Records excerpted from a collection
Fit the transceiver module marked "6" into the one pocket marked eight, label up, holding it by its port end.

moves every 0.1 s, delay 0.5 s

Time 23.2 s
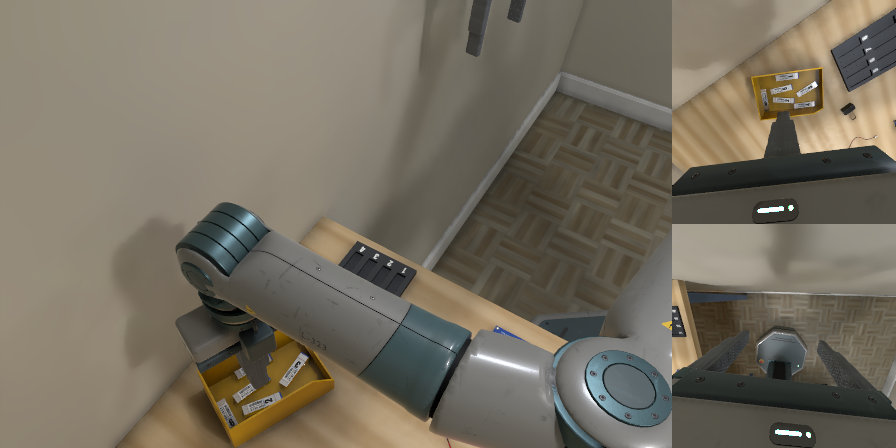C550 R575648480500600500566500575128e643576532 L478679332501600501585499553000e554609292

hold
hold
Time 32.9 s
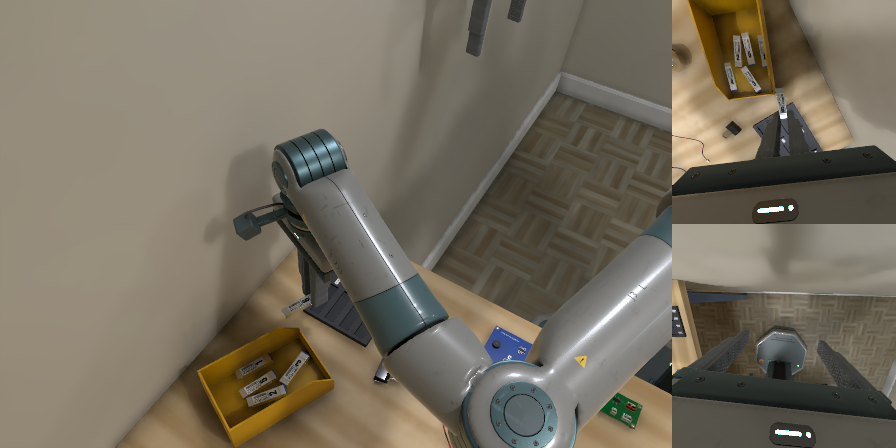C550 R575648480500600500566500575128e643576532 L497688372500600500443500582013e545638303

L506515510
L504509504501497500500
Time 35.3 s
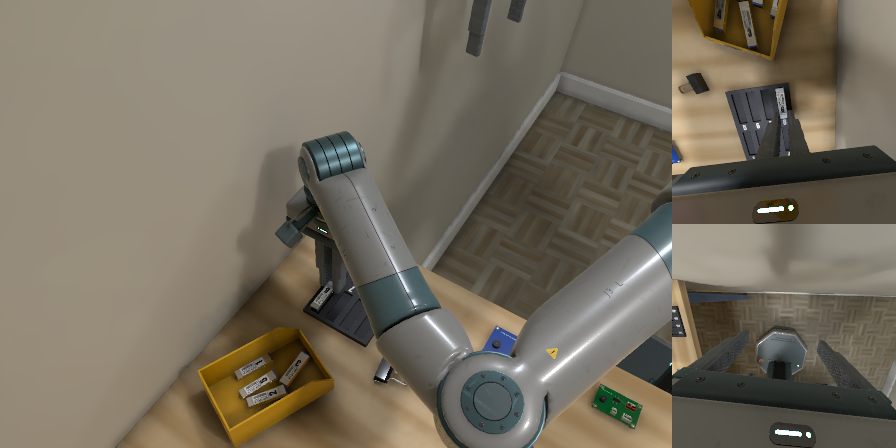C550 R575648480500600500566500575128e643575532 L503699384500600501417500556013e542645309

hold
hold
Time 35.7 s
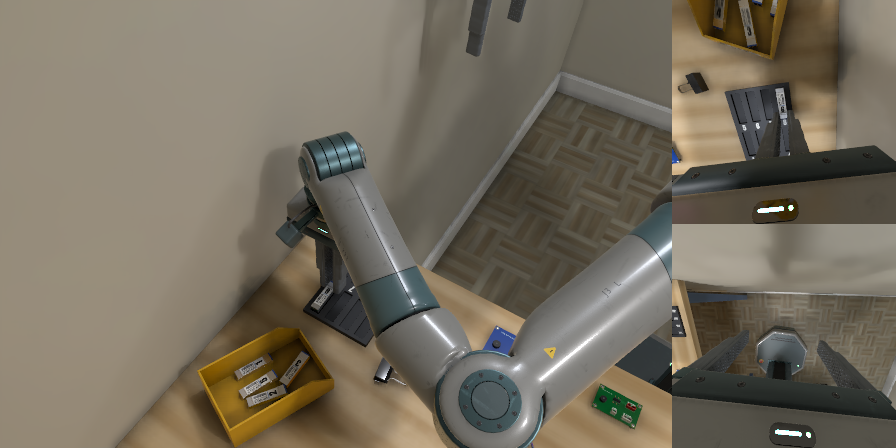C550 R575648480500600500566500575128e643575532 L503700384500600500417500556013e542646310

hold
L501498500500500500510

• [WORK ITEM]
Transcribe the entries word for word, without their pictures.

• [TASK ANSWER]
Fit the transceiver module marked "6" into the one pocket marked eight, label up, holding it by its port end.

moves every 0.1 s, delay 0.5 s

Time 23.2 s
C550 R575648480500600500566500575128e643576532 L478679332501600501585499553000e554609292

hold
hold
Time 32.9 s
C550 R575648480500600500566500575128e643576532 L497688372500600500443500582013e545638303

L506515510
L504509504501497500500
Time 35.3 s
C550 R575648480500600500566500575128e643575532 L503699384500600501417500556013e542645309

hold
hold
Time 35.7 s
C550 R575648480500600500566500575128e643575532 L503700384500600500417500556013e542646310

hold
L501498500500500500510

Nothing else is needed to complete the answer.